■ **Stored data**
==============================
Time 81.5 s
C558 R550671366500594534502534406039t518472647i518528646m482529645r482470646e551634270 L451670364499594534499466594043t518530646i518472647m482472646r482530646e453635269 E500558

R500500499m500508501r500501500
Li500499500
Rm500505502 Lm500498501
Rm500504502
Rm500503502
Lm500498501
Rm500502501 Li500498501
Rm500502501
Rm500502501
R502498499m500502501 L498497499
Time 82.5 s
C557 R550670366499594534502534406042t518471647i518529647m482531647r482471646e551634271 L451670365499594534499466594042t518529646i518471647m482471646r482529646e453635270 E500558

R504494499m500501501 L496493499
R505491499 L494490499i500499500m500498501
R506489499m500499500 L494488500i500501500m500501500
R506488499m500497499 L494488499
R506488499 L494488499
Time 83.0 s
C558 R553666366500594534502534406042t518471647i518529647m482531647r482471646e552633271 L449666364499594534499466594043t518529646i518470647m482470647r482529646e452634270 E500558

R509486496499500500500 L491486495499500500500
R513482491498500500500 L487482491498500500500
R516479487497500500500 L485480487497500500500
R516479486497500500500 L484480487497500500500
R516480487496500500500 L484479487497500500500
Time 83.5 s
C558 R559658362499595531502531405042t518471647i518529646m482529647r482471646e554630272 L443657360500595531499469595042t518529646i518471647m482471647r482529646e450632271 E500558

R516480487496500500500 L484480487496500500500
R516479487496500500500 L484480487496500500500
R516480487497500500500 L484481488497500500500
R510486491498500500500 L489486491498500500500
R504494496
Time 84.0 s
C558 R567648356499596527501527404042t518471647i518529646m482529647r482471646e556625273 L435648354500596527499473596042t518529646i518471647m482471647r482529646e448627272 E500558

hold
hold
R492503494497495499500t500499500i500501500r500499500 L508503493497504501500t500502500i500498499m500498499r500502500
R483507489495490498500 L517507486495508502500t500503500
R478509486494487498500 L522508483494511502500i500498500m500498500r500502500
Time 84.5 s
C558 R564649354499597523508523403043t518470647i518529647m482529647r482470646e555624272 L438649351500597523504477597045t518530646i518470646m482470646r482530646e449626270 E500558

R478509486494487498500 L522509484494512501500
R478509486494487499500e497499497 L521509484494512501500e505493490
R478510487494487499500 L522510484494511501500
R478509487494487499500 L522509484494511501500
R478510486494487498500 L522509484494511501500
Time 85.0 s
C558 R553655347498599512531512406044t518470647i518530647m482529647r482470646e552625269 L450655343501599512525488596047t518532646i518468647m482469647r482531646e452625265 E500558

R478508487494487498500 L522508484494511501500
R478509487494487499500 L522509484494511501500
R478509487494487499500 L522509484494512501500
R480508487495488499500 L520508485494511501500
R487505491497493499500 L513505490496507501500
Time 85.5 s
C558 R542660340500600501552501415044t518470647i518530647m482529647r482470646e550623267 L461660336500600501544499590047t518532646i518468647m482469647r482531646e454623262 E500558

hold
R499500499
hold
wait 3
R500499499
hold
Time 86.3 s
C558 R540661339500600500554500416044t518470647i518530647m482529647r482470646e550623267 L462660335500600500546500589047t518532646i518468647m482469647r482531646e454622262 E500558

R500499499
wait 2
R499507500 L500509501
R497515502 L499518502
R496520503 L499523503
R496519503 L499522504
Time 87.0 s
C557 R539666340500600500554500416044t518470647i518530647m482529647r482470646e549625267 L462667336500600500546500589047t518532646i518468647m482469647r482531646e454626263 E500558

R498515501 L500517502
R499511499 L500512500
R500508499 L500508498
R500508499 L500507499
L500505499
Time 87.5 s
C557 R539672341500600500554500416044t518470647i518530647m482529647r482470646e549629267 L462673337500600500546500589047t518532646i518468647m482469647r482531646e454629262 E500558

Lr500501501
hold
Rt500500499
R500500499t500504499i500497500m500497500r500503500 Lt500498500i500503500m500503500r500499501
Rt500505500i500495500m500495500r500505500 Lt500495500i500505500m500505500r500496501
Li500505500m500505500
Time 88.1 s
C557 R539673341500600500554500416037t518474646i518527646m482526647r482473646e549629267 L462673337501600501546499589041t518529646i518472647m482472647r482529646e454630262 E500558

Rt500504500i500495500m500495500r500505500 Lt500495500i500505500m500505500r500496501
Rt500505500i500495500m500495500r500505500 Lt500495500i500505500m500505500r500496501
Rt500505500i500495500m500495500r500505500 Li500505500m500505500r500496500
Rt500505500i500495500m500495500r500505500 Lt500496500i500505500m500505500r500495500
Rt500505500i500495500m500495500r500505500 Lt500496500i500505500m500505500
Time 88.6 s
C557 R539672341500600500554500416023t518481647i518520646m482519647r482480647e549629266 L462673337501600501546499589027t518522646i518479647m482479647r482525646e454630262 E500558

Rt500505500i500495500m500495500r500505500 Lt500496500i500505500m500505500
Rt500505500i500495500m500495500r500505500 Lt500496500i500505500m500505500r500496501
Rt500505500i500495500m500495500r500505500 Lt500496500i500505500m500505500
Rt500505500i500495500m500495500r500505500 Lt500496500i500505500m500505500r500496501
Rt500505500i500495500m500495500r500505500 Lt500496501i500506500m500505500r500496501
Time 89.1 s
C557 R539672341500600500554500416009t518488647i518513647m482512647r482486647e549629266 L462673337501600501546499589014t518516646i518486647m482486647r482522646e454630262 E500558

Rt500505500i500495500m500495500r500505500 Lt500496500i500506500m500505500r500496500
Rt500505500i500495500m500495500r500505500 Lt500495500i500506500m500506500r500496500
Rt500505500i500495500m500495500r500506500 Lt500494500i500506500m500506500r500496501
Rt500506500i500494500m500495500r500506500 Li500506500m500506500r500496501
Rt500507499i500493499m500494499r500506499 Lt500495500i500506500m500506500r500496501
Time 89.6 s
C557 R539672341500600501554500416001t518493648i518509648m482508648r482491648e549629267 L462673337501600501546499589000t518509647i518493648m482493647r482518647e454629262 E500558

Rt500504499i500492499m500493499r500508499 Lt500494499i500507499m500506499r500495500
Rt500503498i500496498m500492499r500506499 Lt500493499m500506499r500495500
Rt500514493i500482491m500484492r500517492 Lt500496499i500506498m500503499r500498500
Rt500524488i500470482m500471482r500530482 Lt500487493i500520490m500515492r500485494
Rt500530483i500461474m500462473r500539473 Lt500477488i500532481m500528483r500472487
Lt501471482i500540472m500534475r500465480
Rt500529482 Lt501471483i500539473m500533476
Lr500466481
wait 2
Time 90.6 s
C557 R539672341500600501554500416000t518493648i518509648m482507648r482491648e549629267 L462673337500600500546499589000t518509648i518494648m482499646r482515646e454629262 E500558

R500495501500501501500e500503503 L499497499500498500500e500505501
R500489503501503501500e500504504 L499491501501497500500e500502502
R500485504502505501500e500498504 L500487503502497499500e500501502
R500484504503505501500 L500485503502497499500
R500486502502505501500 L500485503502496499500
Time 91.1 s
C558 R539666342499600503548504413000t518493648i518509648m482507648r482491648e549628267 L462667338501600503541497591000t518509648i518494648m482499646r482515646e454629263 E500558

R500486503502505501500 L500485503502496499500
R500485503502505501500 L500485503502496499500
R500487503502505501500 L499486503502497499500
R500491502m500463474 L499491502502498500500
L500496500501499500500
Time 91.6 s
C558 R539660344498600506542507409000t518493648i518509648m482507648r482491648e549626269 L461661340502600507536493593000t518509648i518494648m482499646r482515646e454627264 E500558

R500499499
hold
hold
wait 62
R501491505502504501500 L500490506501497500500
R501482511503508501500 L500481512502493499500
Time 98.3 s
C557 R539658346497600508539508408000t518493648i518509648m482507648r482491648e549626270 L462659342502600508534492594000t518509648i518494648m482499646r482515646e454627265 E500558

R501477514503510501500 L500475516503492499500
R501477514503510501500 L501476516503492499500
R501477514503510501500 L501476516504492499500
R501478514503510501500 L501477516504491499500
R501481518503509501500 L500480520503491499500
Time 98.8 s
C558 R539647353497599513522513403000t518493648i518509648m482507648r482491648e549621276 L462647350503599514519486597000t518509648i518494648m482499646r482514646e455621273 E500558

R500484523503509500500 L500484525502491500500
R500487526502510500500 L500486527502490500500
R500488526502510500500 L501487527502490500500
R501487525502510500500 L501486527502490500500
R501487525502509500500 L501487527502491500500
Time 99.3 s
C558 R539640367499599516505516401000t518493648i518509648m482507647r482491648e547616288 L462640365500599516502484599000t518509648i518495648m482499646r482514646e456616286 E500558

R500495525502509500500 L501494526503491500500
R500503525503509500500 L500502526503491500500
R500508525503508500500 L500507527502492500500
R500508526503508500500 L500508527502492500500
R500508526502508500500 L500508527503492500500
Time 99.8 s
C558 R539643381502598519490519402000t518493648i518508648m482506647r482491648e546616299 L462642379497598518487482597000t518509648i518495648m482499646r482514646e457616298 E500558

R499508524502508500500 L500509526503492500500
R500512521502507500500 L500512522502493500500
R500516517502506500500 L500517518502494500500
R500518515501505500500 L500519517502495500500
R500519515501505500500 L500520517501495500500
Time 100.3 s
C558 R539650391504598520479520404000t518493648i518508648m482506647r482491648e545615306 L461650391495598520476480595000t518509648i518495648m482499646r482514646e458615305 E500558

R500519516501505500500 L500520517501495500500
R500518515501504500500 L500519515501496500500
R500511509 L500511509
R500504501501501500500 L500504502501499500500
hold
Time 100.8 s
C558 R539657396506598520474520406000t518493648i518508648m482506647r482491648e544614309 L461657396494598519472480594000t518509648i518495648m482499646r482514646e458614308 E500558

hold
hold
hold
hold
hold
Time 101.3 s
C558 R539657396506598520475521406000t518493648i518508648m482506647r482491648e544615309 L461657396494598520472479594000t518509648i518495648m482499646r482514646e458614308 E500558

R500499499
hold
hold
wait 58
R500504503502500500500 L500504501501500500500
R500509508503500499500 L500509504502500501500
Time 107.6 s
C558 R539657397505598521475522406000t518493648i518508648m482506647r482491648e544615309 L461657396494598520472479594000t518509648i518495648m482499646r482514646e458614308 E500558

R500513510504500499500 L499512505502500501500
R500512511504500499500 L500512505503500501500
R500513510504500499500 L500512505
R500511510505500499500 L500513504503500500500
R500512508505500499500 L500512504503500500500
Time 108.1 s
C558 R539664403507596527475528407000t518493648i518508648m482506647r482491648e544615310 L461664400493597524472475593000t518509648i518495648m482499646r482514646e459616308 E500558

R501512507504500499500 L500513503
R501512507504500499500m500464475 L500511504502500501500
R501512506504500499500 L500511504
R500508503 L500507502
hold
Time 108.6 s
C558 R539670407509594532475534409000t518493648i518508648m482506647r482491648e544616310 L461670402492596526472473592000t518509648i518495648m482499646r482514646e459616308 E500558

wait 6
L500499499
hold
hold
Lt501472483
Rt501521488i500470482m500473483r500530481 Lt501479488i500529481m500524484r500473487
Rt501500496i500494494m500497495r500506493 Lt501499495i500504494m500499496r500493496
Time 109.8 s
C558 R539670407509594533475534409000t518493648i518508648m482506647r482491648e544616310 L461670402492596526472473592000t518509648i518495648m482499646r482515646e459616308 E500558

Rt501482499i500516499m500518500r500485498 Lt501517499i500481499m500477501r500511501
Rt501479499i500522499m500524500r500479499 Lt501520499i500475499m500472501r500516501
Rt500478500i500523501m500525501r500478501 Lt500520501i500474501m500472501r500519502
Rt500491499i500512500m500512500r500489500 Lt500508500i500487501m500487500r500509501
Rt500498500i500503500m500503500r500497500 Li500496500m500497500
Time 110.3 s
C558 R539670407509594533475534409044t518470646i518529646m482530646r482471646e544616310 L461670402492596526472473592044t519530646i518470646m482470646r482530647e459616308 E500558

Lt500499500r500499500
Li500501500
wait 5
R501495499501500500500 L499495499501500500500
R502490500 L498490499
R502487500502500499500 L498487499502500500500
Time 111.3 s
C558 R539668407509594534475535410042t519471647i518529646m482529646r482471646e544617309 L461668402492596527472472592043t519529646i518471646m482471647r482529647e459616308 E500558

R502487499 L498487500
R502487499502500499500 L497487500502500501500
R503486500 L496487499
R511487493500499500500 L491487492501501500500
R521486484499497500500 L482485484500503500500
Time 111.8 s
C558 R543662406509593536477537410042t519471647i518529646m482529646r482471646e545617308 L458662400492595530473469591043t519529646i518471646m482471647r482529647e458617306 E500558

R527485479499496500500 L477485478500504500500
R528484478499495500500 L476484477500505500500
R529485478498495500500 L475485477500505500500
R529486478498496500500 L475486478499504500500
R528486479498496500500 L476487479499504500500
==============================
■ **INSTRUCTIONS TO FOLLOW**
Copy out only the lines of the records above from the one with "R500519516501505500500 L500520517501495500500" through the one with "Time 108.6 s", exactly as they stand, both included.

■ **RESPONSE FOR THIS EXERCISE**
R500519516501505500500 L500520517501495500500
R500518515501504500500 L500519515501496500500
R500511509 L500511509
R500504501501501500500 L500504502501499500500
hold
Time 100.8 s
C558 R539657396506598520474520406000t518493648i518508648m482506647r482491648e544614309 L461657396494598519472480594000t518509648i518495648m482499646r482514646e458614308 E500558

hold
hold
hold
hold
hold
Time 101.3 s
C558 R539657396506598520475521406000t518493648i518508648m482506647r482491648e544615309 L461657396494598520472479594000t518509648i518495648m482499646r482514646e458614308 E500558

R500499499
hold
hold
wait 58
R500504503502500500500 L500504501501500500500
R500509508503500499500 L500509504502500501500
Time 107.6 s
C558 R539657397505598521475522406000t518493648i518508648m482506647r482491648e544615309 L461657396494598520472479594000t518509648i518495648m482499646r482514646e458614308 E500558

R500513510504500499500 L499512505502500501500
R500512511504500499500 L500512505503500501500
R500513510504500499500 L500512505
R500511510505500499500 L500513504503500500500
R500512508505500499500 L500512504503500500500
Time 108.1 s
C558 R539664403507596527475528407000t518493648i518508648m482506647r482491648e544615310 L461664400493597524472475593000t518509648i518495648m482499646r482514646e459616308 E500558

R501512507504500499500 L500513503
R501512507504500499500m500464475 L500511504502500501500
R501512506504500499500 L500511504
R500508503 L500507502
hold
Time 108.6 s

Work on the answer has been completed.